As David Foster Wallace reminded us, fish swim all their lives in water that they remain completely unaware of. We, too, are immersed in oceans of unconscious norms and beliefs that make up the basis of our decisions. When pressed about these unconscious beliefs, they’re not easy to explain. Sometimes we don’t even have the language to explain them, much less any practice in using it. These unexamined beliefs have a powerful effect on our lives, precisely because they’re unexamined. But sometimes life hands you a little flip flop out of the water — your comfort zone — which gives you a glimpse of the water. And sometimes you’re conscious enough of that glimpse that you get curious and want to explore further. I’ve had my share of little flip flops. Enough to allow me a look at the water I swim in — my cultural beliefs, norms and standards — to try and understand why I do what I do, how my cultural baggage affects my actions. And that awareness has led me to make some decisions independent of the water.

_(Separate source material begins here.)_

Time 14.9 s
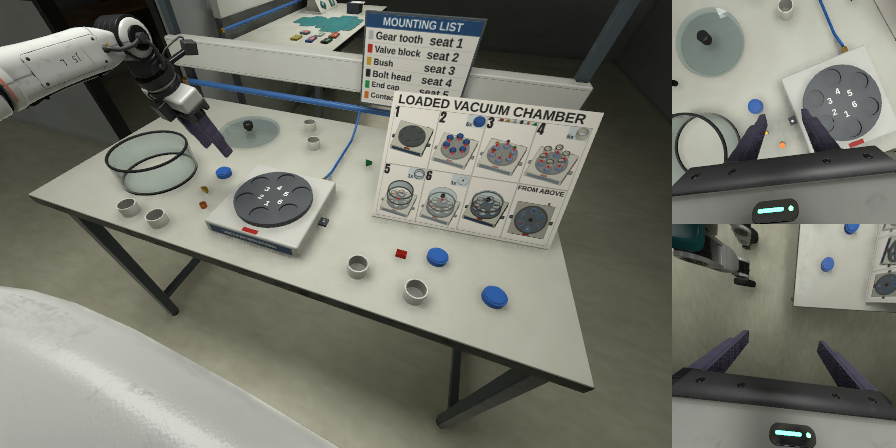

Some of the non-standard choices I made as a parent resulted in successful outcomes. (Although how do you measure success, because it’s so subjective and things are always evolving?) I will say that alternative choices like attachment parenting and unschooling resonated with me from the moment I learned about them. As I learned more and practiced more, I found myself farther and farther from the mainstream. I’ve explored alternative health options, organic and local foods, educational alternatives and many things natural and basic. I guess of all those things the educational alternative (unschooling) is the one I’m asked about most because it is the least widely known or understood. Friends and family have frequently asked me to tell my story of unschooling, even just to explain more fully what it is, which I’m happy to do in case it is helpful to someone else.
So, as I’m working on that project, TrustYourChild will be a place for me to relate some of the guiding principles behind my unschooling choices to what’s going on around me now. It gives me a chance to dip my foot in the water (ha, another water reference), and float my ideas out to a wider audience (and another). This is all very new for me so I invite you to comment and question because that helps me know what is clear and what’s not, what’s useful and what isn’t, what works and what doesn’t. For now, as Dory would say, “Just keep swimming!”